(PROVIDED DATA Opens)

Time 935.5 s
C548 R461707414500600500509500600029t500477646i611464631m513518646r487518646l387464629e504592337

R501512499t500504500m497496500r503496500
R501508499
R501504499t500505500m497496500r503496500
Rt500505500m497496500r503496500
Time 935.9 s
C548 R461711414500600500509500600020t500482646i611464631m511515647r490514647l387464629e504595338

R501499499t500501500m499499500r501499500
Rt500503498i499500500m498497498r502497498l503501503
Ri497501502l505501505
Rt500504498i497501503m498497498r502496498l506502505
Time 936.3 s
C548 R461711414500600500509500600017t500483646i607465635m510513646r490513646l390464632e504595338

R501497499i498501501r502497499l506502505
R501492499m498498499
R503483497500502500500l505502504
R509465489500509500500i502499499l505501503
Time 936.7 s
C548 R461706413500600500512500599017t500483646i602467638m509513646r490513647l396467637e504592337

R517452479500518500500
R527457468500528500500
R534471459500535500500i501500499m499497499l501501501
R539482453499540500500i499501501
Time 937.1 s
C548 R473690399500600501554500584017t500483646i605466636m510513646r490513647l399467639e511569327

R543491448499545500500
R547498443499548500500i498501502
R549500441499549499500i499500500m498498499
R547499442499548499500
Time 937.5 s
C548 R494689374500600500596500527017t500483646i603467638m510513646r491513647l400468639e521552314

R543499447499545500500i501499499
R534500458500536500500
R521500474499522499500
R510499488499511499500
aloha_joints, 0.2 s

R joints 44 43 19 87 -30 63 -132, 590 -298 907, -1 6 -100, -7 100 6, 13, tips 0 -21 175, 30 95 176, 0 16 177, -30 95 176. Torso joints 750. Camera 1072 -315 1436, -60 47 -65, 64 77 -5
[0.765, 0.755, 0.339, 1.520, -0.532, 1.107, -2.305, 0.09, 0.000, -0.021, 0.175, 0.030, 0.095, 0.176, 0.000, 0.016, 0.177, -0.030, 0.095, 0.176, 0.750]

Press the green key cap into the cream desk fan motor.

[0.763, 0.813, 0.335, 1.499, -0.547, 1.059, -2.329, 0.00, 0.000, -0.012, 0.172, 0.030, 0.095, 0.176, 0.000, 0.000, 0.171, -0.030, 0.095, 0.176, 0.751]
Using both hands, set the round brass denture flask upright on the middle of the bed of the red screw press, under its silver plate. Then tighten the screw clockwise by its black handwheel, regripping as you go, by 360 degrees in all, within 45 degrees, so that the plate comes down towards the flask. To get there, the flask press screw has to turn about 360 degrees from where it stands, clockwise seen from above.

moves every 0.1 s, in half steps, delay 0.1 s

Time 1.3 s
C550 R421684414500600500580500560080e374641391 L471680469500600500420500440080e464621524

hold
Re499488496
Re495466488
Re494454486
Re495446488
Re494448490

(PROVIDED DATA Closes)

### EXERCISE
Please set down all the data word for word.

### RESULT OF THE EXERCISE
Time 935.5 s
C548 R461707414500600500509500600029t500477646i611464631m513518646r487518646l387464629e504592337

R501512499t500504500m497496500r503496500
R501508499
R501504499t500505500m497496500r503496500
Rt500505500m497496500r503496500
Time 935.9 s
C548 R461711414500600500509500600020t500482646i611464631m511515647r490514647l387464629e504595338

R501499499t500501500m499499500r501499500
Rt500503498i499500500m498497498r502497498l503501503
Ri497501502l505501505
Rt500504498i497501503m498497498r502496498l506502505
Time 936.3 s
C548 R461711414500600500509500600017t500483646i607465635m510513646r490513646l390464632e504595338

R501497499i498501501r502497499l506502505
R501492499m498498499
R503483497500502500500l505502504
R509465489500509500500i502499499l505501503
Time 936.7 s
C548 R461706413500600500512500599017t500483646i602467638m509513646r490513647l396467637e504592337

R517452479500518500500
R527457468500528500500
R534471459500535500500i501500499m499497499l501501501
R539482453499540500500i499501501
Time 937.1 s
C548 R473690399500600501554500584017t500483646i605466636m510513646r490513647l399467639e511569327

R543491448499545500500
R547498443499548500500i498501502
R549500441499549499500i499500500m498498499
R547499442499548499500
Time 937.5 s
C548 R494689374500600500596500527017t500483646i603467638m510513646r491513647l400468639e521552314

R543499447499545500500i501499499
R534500458500536500500
R521500474499522499500
R510499488499511499500
aloha_joints, 0.2 s

R joints 44 43 19 87 -30 63 -132, 590 -298 907, -1 6 -100, -7 100 6, 13, tips 0 -21 175, 30 95 176, 0 16 177, -30 95 176. Torso joints 750. Camera 1072 -315 1436, -60 47 -65, 64 77 -5
[0.765, 0.755, 0.339, 1.520, -0.532, 1.107, -2.305, 0.09, 0.000, -0.021, 0.175, 0.030, 0.095, 0.176, 0.000, 0.016, 0.177, -0.030, 0.095, 0.176, 0.750]

Press the green key cap into the cream desk fan motor.

[0.763, 0.813, 0.335, 1.499, -0.547, 1.059, -2.329, 0.00, 0.000, -0.012, 0.172, 0.030, 0.095, 0.176, 0.000, 0.000, 0.171, -0.030, 0.095, 0.176, 0.751]
Using both hands, set the round brass denture flask upright on the middle of the bed of the red screw press, under its silver plate. Then tighten the screw clockwise by its black handwheel, regripping as you go, by 360 degrees in all, within 45 degrees, so that the plate comes down towards the flask. To get there, the flask press screw has to turn about 360 degrees from where it stands, clockwise seen from above.

moves every 0.1 s, in half steps, delay 0.1 s

Time 1.3 s
C550 R421684414500600500580500560080e374641391 L471680469500600500420500440080e464621524

hold
Re499488496
Re495466488
Re494454486
Re495446488
Re494448490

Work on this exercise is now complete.